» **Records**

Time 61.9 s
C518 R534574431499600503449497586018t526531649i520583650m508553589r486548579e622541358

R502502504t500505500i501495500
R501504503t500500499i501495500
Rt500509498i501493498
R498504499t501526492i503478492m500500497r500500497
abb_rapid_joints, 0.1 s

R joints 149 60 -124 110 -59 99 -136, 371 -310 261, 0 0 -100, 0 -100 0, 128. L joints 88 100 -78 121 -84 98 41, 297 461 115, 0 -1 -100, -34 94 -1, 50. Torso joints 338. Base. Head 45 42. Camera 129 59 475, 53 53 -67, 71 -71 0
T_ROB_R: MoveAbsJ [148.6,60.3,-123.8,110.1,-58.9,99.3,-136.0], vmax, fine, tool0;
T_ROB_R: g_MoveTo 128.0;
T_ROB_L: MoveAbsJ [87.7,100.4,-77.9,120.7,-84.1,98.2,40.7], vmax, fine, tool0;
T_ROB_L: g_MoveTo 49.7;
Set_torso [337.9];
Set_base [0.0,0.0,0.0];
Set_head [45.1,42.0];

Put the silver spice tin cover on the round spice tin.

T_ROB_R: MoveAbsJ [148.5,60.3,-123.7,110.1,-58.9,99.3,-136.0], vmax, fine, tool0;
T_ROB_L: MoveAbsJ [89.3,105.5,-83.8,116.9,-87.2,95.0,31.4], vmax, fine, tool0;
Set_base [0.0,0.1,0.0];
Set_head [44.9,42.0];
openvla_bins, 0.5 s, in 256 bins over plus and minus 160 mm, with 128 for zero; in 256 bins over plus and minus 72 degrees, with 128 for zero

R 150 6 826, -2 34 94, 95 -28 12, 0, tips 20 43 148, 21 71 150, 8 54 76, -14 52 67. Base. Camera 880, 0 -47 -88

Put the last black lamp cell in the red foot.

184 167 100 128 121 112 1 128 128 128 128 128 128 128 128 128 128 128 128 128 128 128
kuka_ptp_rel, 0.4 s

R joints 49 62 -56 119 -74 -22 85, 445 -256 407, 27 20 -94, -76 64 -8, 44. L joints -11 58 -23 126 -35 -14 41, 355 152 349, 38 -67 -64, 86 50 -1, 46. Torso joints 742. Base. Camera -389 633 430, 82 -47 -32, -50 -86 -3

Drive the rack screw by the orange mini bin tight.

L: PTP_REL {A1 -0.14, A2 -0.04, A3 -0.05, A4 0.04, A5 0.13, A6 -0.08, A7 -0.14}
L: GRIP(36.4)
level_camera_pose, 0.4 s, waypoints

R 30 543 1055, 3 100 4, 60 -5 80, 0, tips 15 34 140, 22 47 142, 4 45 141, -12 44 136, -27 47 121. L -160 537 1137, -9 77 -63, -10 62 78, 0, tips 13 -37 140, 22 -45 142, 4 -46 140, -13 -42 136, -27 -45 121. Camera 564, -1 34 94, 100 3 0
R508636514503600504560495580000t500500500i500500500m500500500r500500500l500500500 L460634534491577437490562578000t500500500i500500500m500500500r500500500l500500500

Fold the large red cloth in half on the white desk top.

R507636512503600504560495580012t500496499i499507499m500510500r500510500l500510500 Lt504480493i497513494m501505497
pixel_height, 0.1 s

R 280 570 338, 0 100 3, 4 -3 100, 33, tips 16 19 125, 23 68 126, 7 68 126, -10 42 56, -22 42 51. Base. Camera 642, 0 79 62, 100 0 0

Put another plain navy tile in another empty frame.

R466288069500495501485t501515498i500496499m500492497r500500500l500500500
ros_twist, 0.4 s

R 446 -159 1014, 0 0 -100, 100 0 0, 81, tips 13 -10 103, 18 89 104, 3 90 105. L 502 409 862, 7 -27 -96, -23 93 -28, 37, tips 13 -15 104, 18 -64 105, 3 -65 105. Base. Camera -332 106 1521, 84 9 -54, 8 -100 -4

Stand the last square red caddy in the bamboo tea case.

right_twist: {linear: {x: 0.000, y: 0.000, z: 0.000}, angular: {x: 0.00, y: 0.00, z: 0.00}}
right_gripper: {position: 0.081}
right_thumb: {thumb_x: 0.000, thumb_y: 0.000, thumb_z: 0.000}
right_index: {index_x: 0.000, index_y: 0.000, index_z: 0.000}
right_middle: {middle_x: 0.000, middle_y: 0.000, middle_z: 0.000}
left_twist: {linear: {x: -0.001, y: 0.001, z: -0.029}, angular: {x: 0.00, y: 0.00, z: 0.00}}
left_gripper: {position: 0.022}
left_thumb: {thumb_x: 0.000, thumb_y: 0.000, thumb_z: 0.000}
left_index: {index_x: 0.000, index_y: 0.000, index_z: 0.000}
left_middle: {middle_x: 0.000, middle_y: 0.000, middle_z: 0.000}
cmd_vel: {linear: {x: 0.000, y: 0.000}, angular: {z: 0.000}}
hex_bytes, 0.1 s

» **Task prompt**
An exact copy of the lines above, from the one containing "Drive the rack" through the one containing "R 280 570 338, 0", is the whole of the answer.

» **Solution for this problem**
Drive the rack screw by the orange mini bin tight.

L: PTP_REL {A1 -0.14, A2 -0.04, A3 -0.05, A4 0.04, A5 0.13, A6 -0.08, A7 -0.14}
L: GRIP(36.4)
level_camera_pose, 0.4 s, waypoints

R 30 543 1055, 3 100 4, 60 -5 80, 0, tips 15 34 140, 22 47 142, 4 45 141, -12 44 136, -27 47 121. L -160 537 1137, -9 77 -63, -10 62 78, 0, tips 13 -37 140, 22 -45 142, 4 -46 140, -13 -42 136, -27 -45 121. Camera 564, -1 34 94, 100 3 0
R508636514503600504560495580000t500500500i500500500m500500500r500500500l500500500 L460634534491577437490562578000t500500500i500500500m500500500r500500500l500500500

Fold the large red cloth in half on the white desk top.

R507636512503600504560495580012t500496499i499507499m500510500r500510500l500510500 Lt504480493i497513494m501505497
pixel_height, 0.1 s

R 280 570 338, 0 100 3, 4 -3 100, 33, tips 16 19 125, 23 68 126, 7 68 126, -10 42 56, -22 42 51. Base. Camera 642, 0 79 62, 100 0 0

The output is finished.